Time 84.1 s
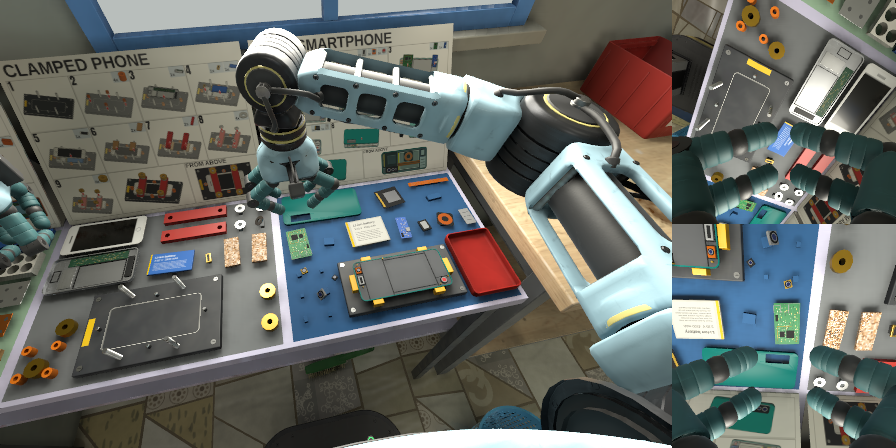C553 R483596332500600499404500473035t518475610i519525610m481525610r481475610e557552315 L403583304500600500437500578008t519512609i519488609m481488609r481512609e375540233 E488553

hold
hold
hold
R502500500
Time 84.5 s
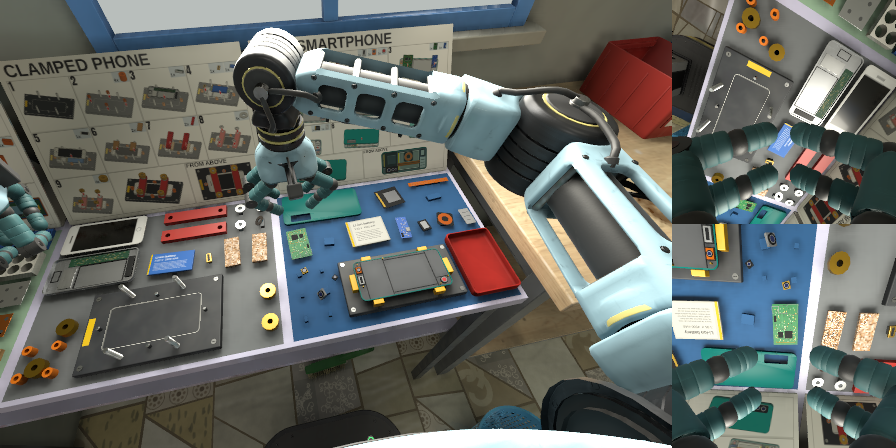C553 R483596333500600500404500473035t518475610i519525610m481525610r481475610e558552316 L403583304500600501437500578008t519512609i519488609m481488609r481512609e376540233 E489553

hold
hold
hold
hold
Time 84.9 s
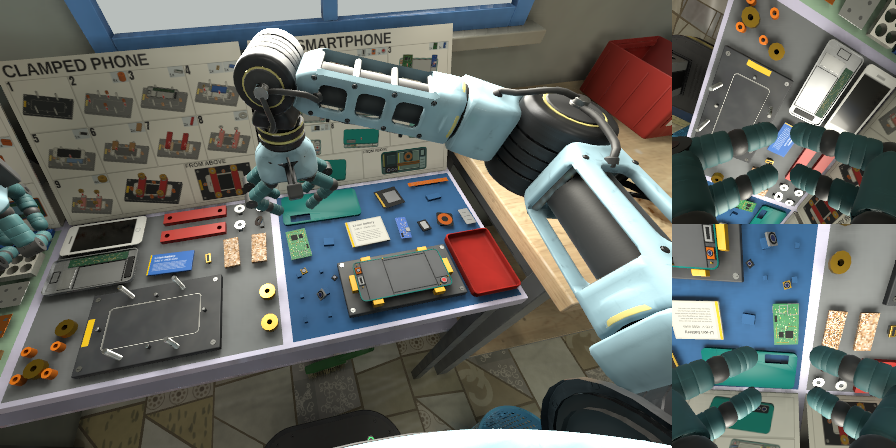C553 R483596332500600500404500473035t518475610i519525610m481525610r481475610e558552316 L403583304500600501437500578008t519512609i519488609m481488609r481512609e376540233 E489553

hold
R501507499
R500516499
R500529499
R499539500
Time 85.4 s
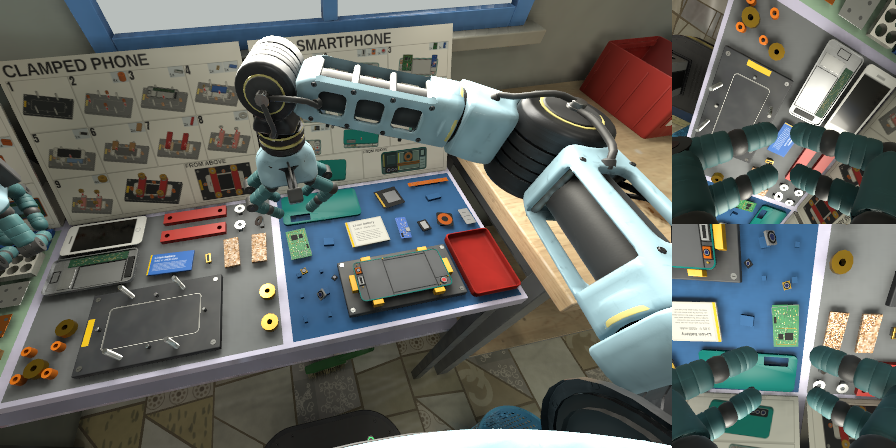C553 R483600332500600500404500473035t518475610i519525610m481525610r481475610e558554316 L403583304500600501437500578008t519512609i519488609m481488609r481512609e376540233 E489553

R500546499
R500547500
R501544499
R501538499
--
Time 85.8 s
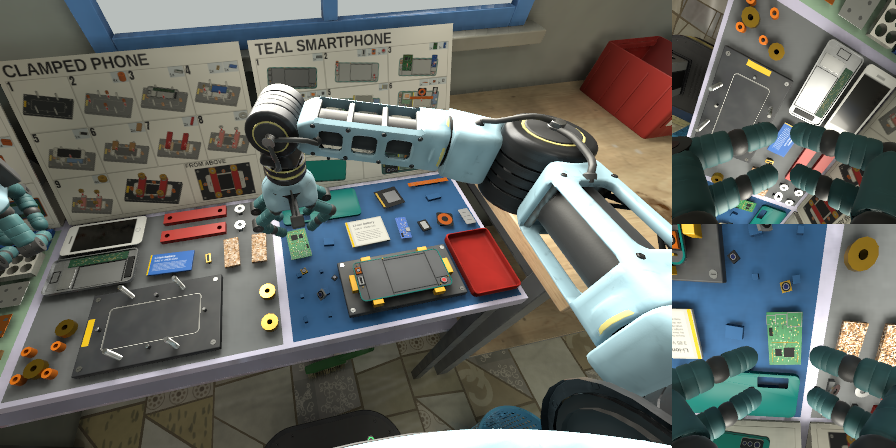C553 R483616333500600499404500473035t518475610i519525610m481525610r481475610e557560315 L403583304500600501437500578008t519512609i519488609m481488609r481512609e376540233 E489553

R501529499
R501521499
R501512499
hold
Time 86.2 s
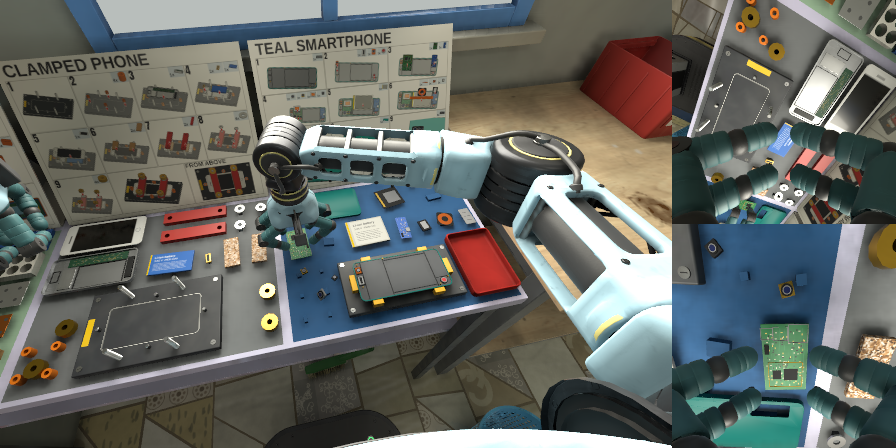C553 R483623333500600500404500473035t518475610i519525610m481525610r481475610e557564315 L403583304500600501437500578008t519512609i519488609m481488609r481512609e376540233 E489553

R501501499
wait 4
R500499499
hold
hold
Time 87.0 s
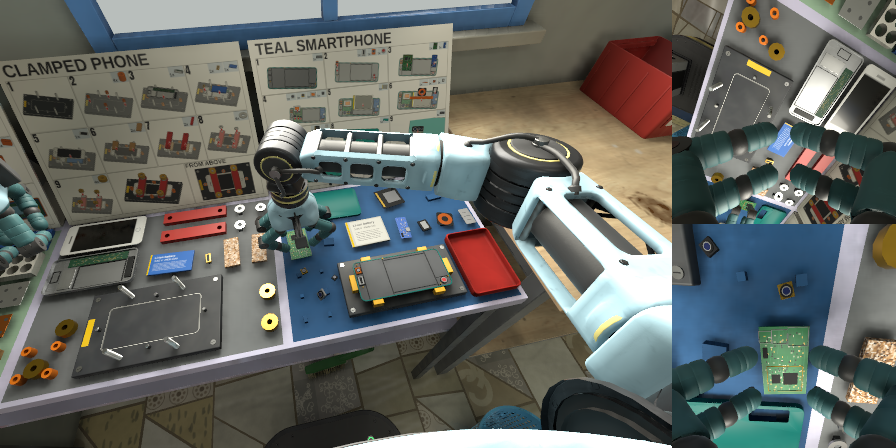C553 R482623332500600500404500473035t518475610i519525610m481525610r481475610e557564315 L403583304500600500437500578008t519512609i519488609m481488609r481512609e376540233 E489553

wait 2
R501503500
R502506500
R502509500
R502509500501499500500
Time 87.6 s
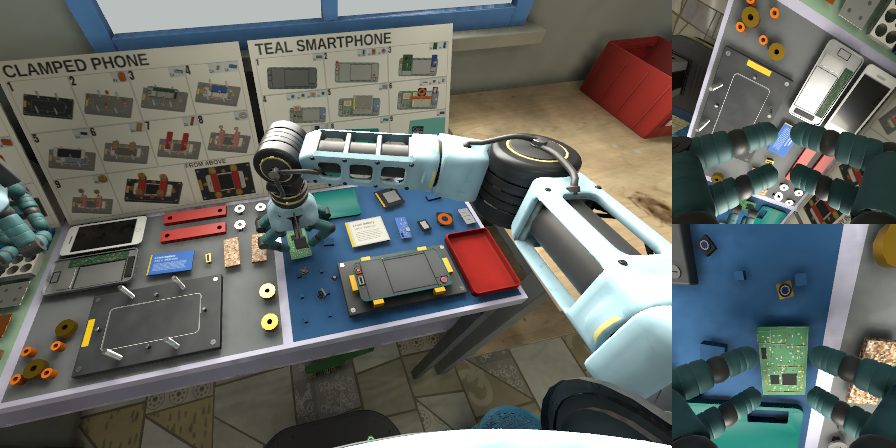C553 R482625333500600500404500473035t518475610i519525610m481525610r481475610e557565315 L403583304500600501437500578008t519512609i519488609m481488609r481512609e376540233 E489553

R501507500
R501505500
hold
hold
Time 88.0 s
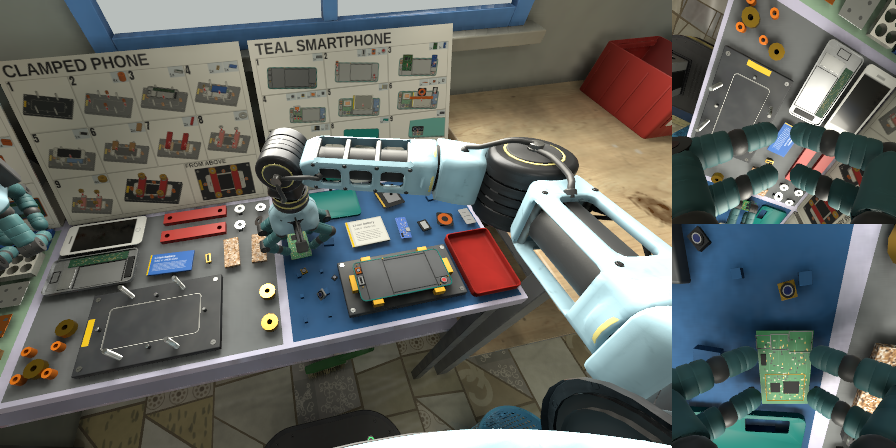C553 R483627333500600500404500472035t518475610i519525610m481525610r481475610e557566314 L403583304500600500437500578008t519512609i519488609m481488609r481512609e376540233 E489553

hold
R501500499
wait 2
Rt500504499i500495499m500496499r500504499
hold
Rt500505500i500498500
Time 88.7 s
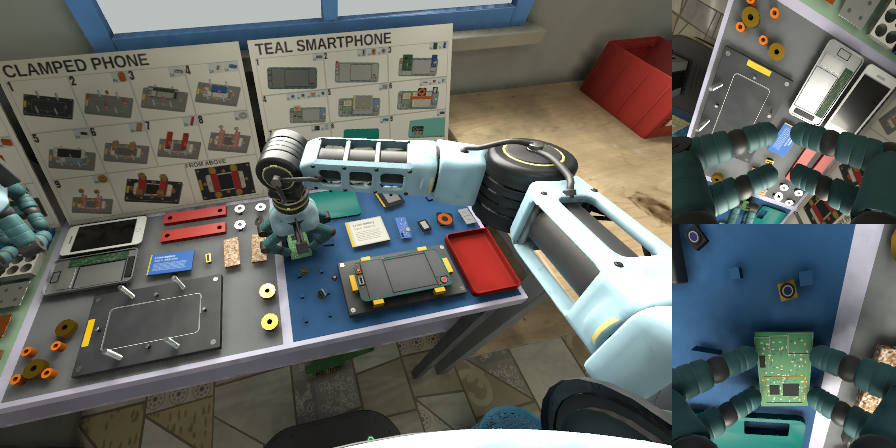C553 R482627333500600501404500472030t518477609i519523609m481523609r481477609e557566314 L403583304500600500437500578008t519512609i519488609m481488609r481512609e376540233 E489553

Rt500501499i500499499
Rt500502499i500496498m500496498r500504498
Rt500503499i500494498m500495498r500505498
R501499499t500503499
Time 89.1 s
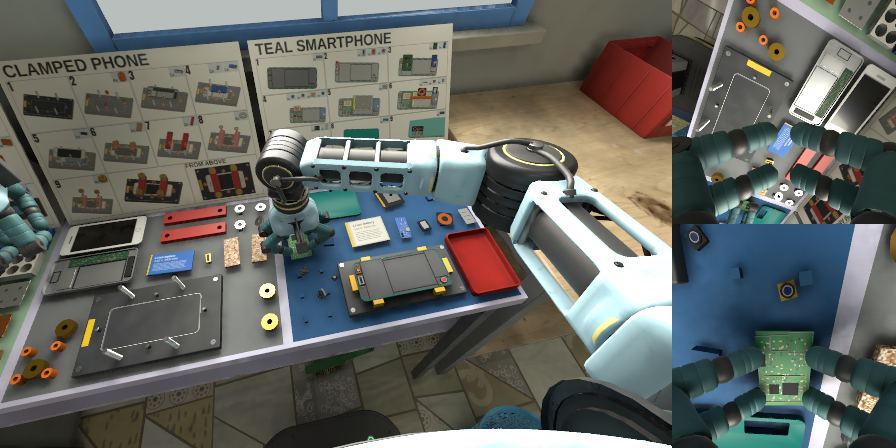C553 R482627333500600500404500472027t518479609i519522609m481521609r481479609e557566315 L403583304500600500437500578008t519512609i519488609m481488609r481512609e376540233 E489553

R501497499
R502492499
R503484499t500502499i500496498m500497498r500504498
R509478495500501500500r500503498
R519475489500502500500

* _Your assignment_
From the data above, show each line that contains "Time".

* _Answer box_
Time 84.1 s
Time 84.5 s
Time 84.9 s
Time 85.4 s
Time 85.8 s
Time 86.2 s
Time 87.0 s
Time 87.6 s
Time 88.0 s
Time 88.7 s
Time 89.1 s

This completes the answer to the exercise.